JAKARTA - Perdana Menteri Mohammad Hatta yang merangkap Menteri Pertahanan pernah melakukan langkah politis yang menimbulkan pergolakan di lingkungan tentara Indonesia. Saat itu Bung Hatta menerapkan rasionalisasi dan reorganisasi (ReRa) di tubuh tentara (TNI).
Hatta melihat jumlah angkatan perang Indonesia sebanyak 463.000 orang tidak sebanding dengan kekuatan anggaran negara. Negara, menurut Hatta, tidak memiliki anggaran belanja untuk gaji para prajurit sebanyak itu. Bung Hatta berpandangan bahwa jumlah tentara yang ada kurang efektif dan efisien.

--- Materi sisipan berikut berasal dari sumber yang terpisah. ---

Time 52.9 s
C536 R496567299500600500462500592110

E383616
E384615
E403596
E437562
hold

“Dengan memperkecil angkatan perang, kemudian menyusunnya (melalui reorganisasi tentara), Hatta percaya bahwa efektivitas mereka akan bertambah,” demikian dikutip dari buku ‘Orang-orang di Persimpangan Kiri Jalan’ (1997).
Kebijakan Hatta yang didasarkan pada Perpres Nomor 9 dan Nomor 14 tahun 1948 menjadikan komando tentara tinggal dua, yakni Komando Jawa dan Komando Sumatera. Kebijakan ReRa juga berlaku pada Kementerian Pertahanan dan Markas Besar Angkatan Perang.

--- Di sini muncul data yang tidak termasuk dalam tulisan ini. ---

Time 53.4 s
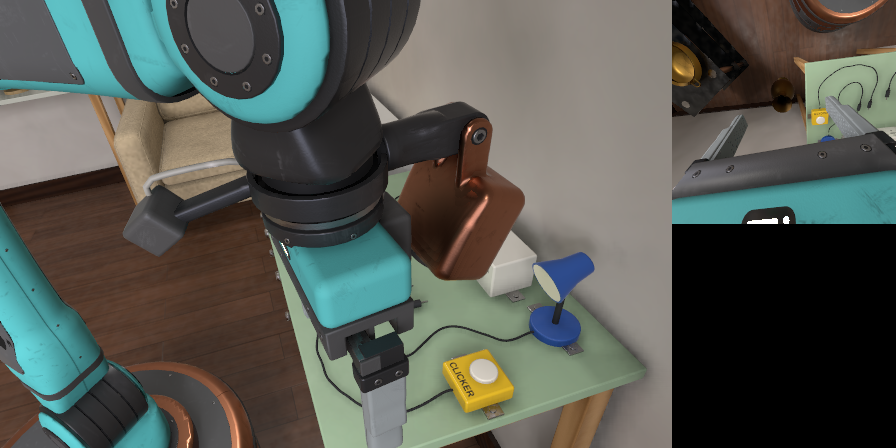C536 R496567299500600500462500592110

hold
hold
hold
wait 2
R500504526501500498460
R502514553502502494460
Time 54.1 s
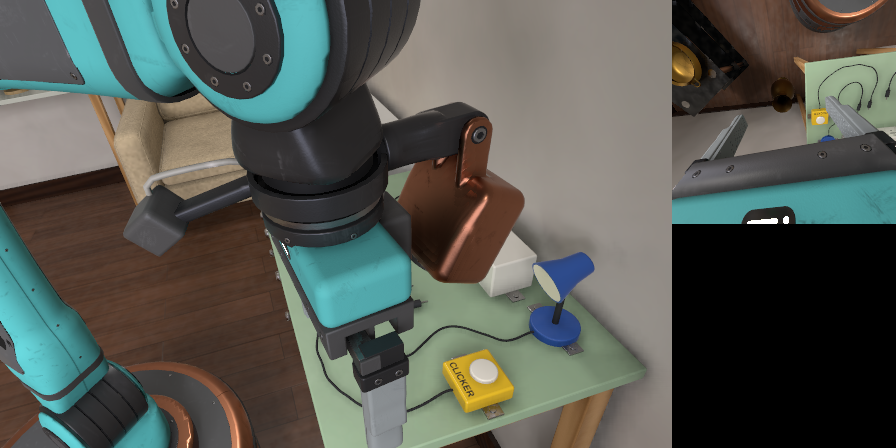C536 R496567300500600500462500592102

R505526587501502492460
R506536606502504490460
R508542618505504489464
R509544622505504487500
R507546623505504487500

Jenderal Sudirman ditunjuk sebagai Panglima Besar Angkatan Perang Mobil dengan Mayor Jenderal Nasution sebagai wakilnya. Pada Kementerian Pertahanan dibentuk Staf Umum Angkatan Perang.

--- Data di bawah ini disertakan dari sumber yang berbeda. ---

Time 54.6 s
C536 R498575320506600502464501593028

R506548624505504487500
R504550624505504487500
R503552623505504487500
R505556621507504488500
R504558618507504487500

“Dengan perubahan tersebut pucuk pimpinan TNI dan Gabungan Kepala Staf dibubarkan,” demikian dikutip dari buku itu.
BACA JUGA:
Pada 15 Mei 1948 sebanyak tujuh divisi tentara di Jawa dilebur menjadi dua divisi ditambah Kesatuan Reserve Umum (tentara cadangan).
Sejurus kemudian pangkat-pangkat prajurit di ketentaraan diatur ulang. Pangkat-pangkat diturunkan setingkat agar antara pangkat jabatan dan pangkat menjadi seimbang.
“Sejumlah perwira diberhentikan dari jabatannya dan diangkat sebagai perwira cadangan (opsir reserve)”.
Kebijakan ReRa Hatta membuat TNI Masyarakat yang merupakan kelanjutan dari Biro Perjuangan dibubarkan. Alhasil FDR (Front Demokrasi Rakyat) yang paling keras menentang.
Gubernur Militer Daerah Militer Surakarta di bawah Wikana seorang tokoh kiri, ditiadakan. Tugas-tugasnya diambil alih Dewan Pertahanan Daerah Surakarta. Kelak, FDR (Front Demokrasi Rakyat) bersama PKI melancarkan pemberontakan Madiun pada 18 September 1948.